Bris de glace au réveil et disparition du système de son. Faut s'y faire, c'est les voitures les plus pourries qui se font le plus pourrir. Tsss tsss tssss. Oui parce qu'il faut le dire, j'ai mon permis et ouais. Depuis cinq jours, et déjà beaucoup de chance. Ce qui m'emmerde le plus, je dois dire, c'est qu'ils aient osé éclater la voiture de mon oncle. Bon quand je dis éclater, tout est relatif. Il manque que un carreau hein, c'est pas gravissime, mais quand même, c'est le symbole. Le p'tit détail qui blesse. 

Y'avait "redemption song" dans l'auto-radio. ça aussi c'est l'symbole, mais c'est çui qui fait mal. 

J'ai encore ta marmotte, et celle là, le premier qui y touche, il est mort. J'pense a toi souvent en fait. Quand j'ai rien d'autre à penser. Mon père m'a rappelé l'autre jour que c'est moi qui avait explosé le cendrier. C'est vrai. J'm'en souviens, c'était dans le chemin des chasses, à la tombée du jour, y'avait même des oiseaux qui s'envolaient des blés, on allait chez vous. J'sais pas pourquoi j'me souviens de ça comme ça. C'est les oiseaux, va falloir que je perce un mystère, j'me souviens souvent, dans ma mémoire visuelle, d'oiseaux qui s'envolent. ça doit me toucher particulièrement. J'sais pas non plus pourquoi j'dis ça maintenant et ici. 

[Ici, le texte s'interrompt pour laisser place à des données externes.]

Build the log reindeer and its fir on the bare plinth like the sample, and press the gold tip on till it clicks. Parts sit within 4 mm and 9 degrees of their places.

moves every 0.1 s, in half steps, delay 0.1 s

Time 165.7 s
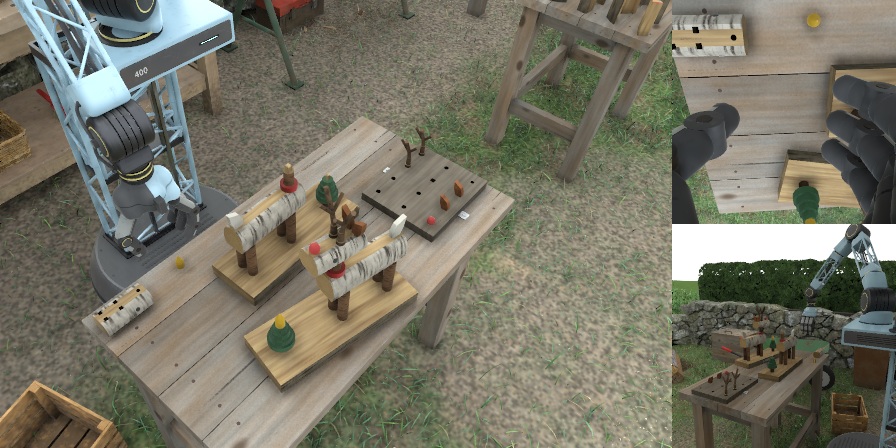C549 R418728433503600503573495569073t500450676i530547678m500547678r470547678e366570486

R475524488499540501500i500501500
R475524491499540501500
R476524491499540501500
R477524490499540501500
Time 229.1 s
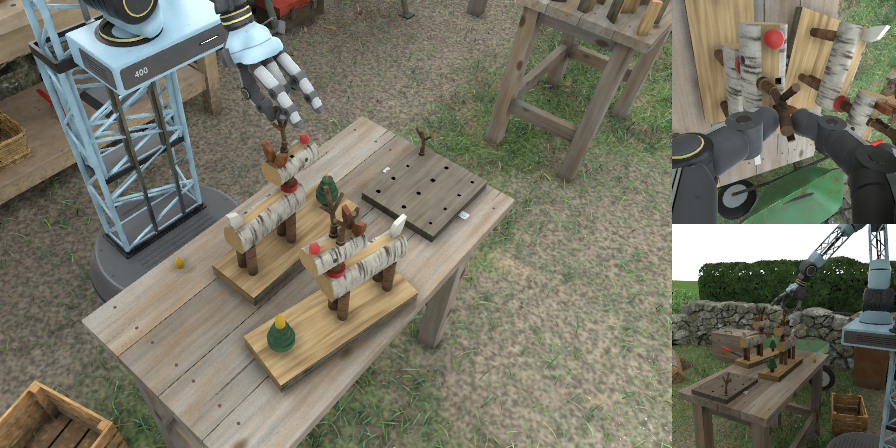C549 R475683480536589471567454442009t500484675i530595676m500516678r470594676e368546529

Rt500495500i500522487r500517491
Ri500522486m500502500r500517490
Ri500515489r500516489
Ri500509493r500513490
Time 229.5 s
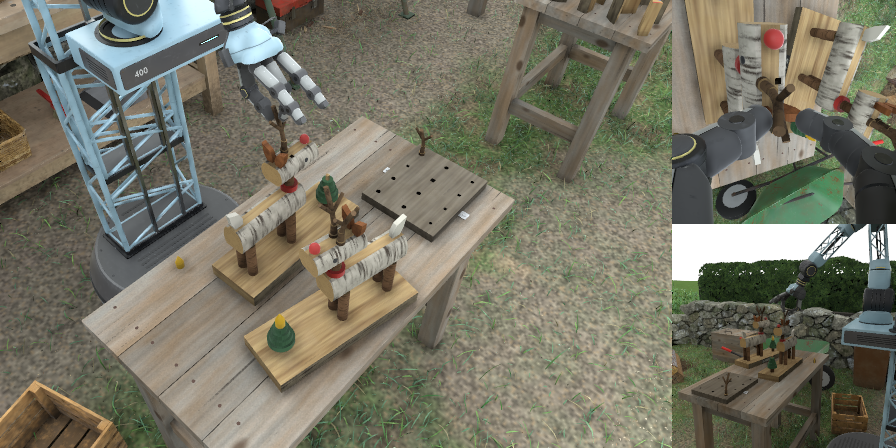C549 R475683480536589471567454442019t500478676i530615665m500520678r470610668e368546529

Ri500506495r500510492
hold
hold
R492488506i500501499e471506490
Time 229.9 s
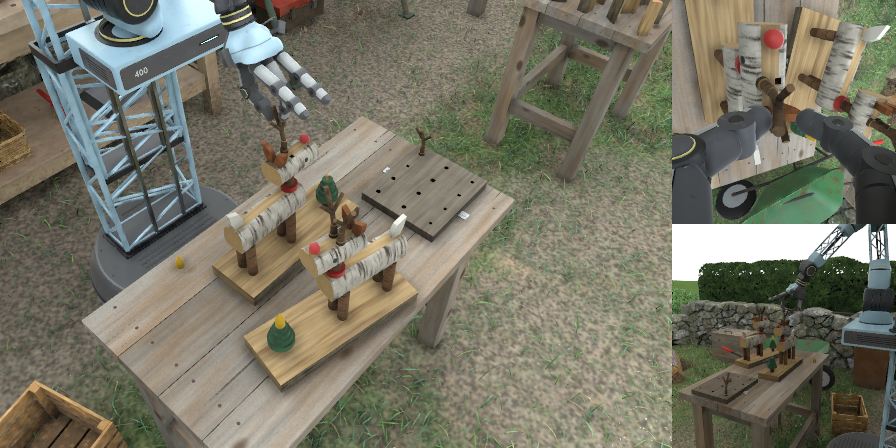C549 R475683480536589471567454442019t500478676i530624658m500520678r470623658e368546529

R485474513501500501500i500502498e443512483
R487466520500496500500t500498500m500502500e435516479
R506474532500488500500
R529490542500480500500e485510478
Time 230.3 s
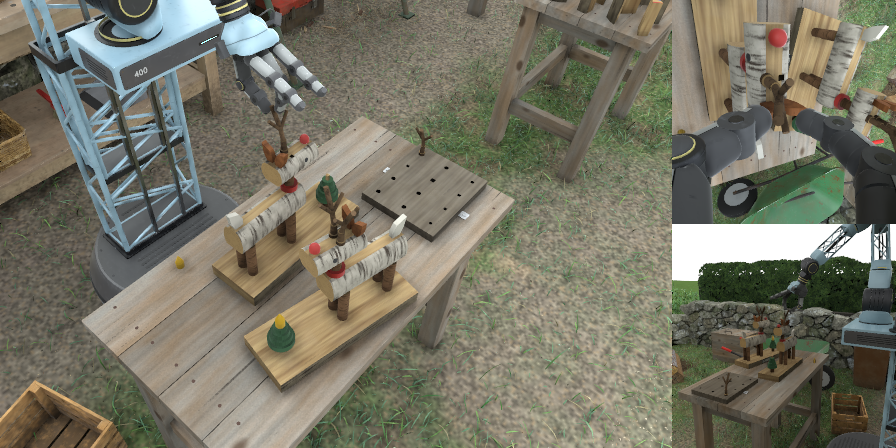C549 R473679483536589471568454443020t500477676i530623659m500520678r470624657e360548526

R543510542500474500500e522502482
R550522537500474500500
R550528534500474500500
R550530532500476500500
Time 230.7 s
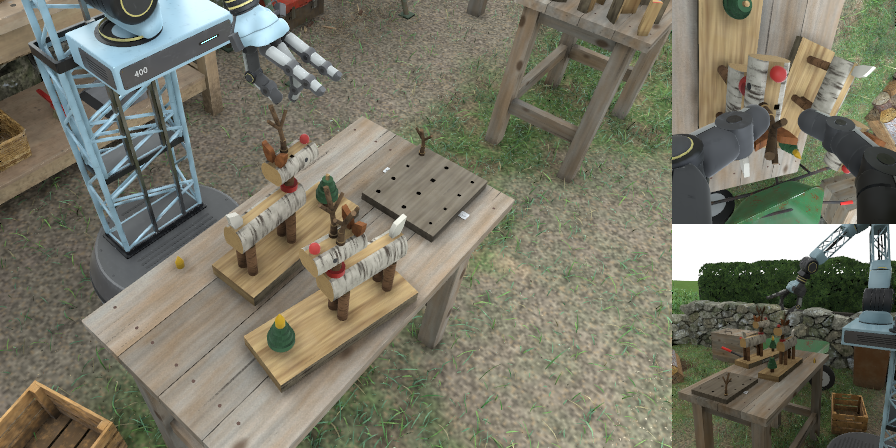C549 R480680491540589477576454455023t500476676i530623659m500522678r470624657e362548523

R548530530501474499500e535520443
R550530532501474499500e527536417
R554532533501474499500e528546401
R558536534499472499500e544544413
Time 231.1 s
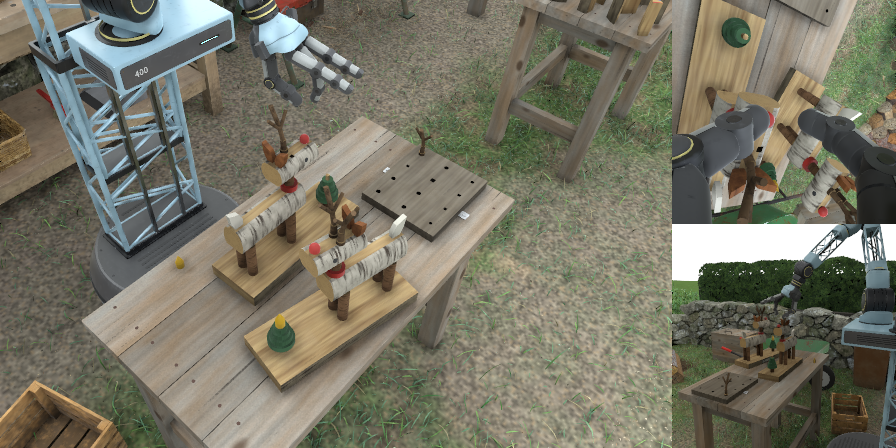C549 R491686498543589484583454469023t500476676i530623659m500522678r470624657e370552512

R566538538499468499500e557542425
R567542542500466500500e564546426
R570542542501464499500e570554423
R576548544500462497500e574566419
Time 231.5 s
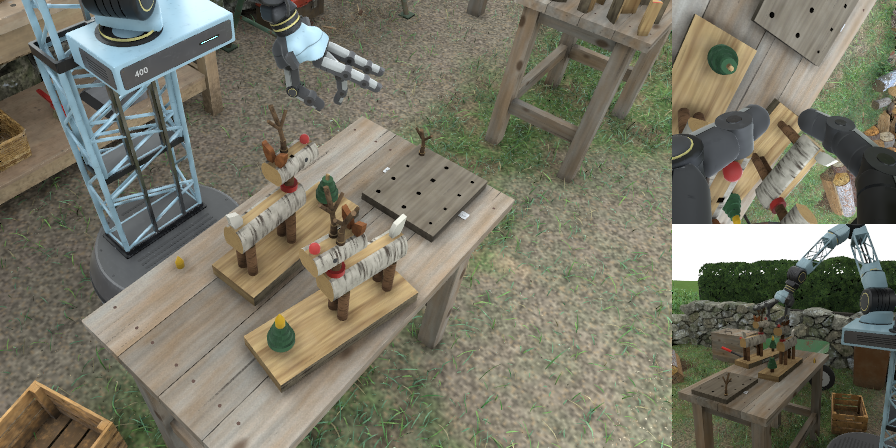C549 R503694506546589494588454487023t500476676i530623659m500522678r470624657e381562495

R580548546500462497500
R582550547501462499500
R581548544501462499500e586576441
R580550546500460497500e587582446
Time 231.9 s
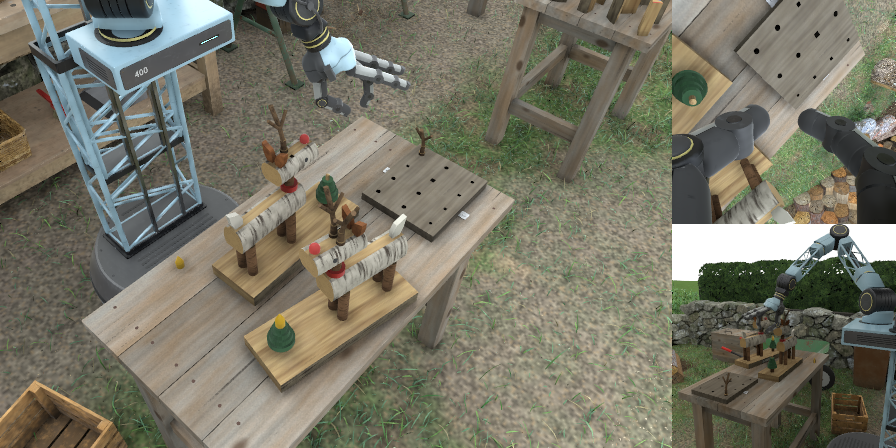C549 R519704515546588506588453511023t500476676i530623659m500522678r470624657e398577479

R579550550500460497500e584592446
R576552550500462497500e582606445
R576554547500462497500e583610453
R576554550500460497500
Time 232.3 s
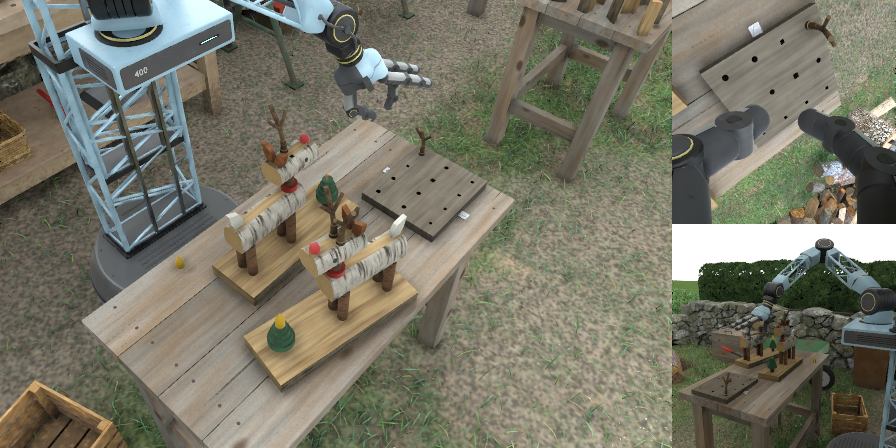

En fait c'est plus simple de parler de ça à l'écrit. Apart pleurer, à l'oral c'est dur, pis ça barbe tout le monde. La vous lisez, vous lisez pas.
J'en saurais rien et puis j'm'en moque. C'est écrit et ça soulage. Vous avez pas besoin de faire l'effort de me consoler, de toute façon 
dans ces cas là, on sait jamais quoi dire. En fait c'est parce que y'a rien à dire.
 

J'veux pas oublier et c'est peut-être un tort. 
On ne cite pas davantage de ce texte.